Stocks rebound on corporate results

Author: 
Khalil Hanware| Arab News
Publication Date: 
Sun, 2008-07-20 03:00

JEDDAH: The Saudi stock market rebounded yesterday after falling 1.52 percent last week. The market was volatile last week due to turbulence at the global equity markets and expected results of the blue-chip Saudi companies.

The Tadawul All-Share Index (TASI) jumped 212.57 points or 2.4 percent on expectation of strong Saudi Basic Industries Corp. (SABIC) second quarter results. SABIC later said it made a net profit of SR7.54 billion in the three months to June 30 compared with SR6.47 billion in the second quarter of 2007. Its shares also surged 1.66 percent to SR137.25.

However, shares of Saudi Arabia Fertilizers Co. (SAFCO) fell 1.82 percent to SR137.25. Meanwhile, the Bahrain-based Securities & Investment Company (SICO) gave an “overweight” rating and set a fair value target price of SR289.30 for SAFCO shares.

The report said SAFCO’s plans to venture into steel manufacturing will provide a vehicle for long-term growth. SAFCO recently announced its plans to build a 1.7 million tons of flat products through a 50:50 joint venture with SABIC’s affiliate, HADEED. The plant is expected to be operational in the next four years.

Shares of Etihad Etisalat (Mobily) increased 2.10 percent as it announced second half net profits of SR774 million, up 40 percent over last year’s results of SR554 million.

Shares of Saudi Telecom Co. (STC) surged by 3.93 percent to SR59.50 and Zain KSA by 7.05 percent to 22.75.

In the insurance sector, Saudi Fransi Cooperative Insurance Company shares increased by 9.94 percent to SR96.75 and Tawuniya (The Saudi Company for Cooperative Insurance) by 9.77 percent to SR73.

Fawaz Abdulaziz Al-Hokair Co. shares edged higher by 9.39 percent to 40.75 as the Kuwait-based Global Investment House (Global) started coverage of the fashion retailer with a “buy” rating.

The value of Al-Hokair’s shares derived from the weighted average of the DCF (discounted cash flow) and peer comparison methods is SR52.92 per share. The stock currently trades slightly over SR40, which implies that the weighted average value of Al-Hokair’s shares is nearly 28 percent higher than the share’s current market price.

The return on average equity (RoAE) was 24 percent for 2007-08 as compared to 38.0 percent in the previous year. Similarly, the return on average assets (RoAA) was 18.3 percent for 2007-08 as compared to 28.7 percent in the previous year.

Net profit of Al-Hokair declined by 18.5 percent during the year 2007-08 to reach SR201.4 million, from SR247.3 million in the previous year. The net profit margin for the year 2007-08 was 12.7 percent, down from 16.7 percent in the previous year.

Savola Group shares increased 6.20 percent to SR34.25 as it said yesterday that it would invest SR6.5 billion by 2010 to expand after it said it would buy 80 percent of Pakistan’s third largest edible oil maker Agro Processors. Yesterday, 11 companies were down while 110 were in positive territory. Over SR9 billion worth of shares changed hands.

Meanwhile, Commerce and Industry Minister Abdullah Zainal Alireza yesterday approved the establishment of four Saudi joint stock companies with a total capital of SR262 million. They include Al-Ummah Research & Marketing Company with a capital of SR50 million.

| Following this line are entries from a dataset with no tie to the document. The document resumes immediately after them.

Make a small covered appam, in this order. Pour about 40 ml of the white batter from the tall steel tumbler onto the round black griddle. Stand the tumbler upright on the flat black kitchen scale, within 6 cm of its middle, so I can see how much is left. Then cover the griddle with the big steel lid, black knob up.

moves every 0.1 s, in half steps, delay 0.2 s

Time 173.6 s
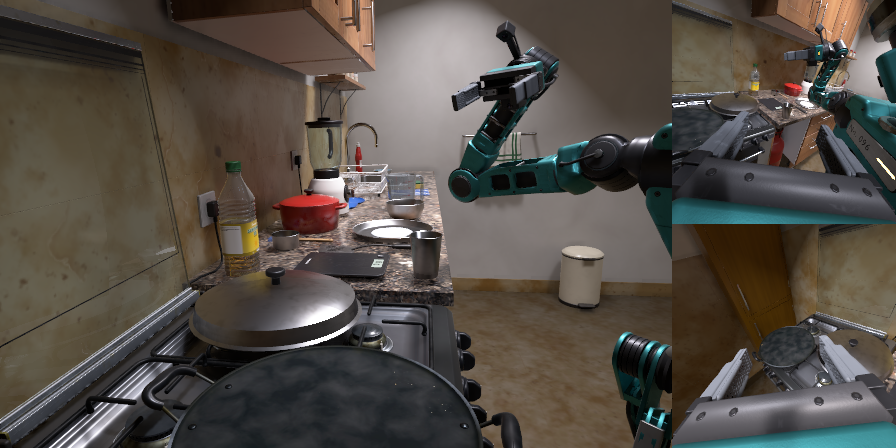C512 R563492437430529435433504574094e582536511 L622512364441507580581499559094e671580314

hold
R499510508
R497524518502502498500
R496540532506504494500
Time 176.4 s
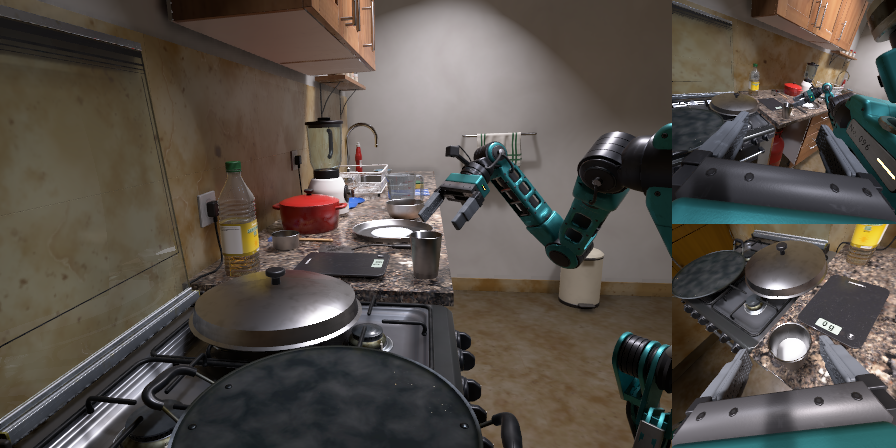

The minister approved the transformation of Elaj Medical Services from a limited liability company to a closed joint stock company with a capital of SR160 million, the Saudi Press Agency said. Mubarak bin Zaid Al-Khaledi’s Sons and Emaar Al-Qura Construction Company are other firms approved by the minister, the agency said.

Fresh start

The BMG Saudi index increased 2.5 percent to 498.2 points yesterday. The market’s total turnover surged almost by two folds witnessing a strong 86.1 percent increase to SR5 billion ($1.3 billion), compared to SR2.7 billion ($719 million), registered in Wednesday’s trading session.

All sectors experienced gains yesterday, with the best performance achieved by the telecommunications sector which advanced by 7.0 percent. The agricultural sector followed by 3.5 percent, while the services sector went up by 2.9 percent. The insurance, banking, industrial, and electricity sectors stepped up by 2.6 percent, 2.3 percent, 2.2 percent, and 2.1 percent, respectively.

Twenty-six shares went up, whereas three ended in the red zone.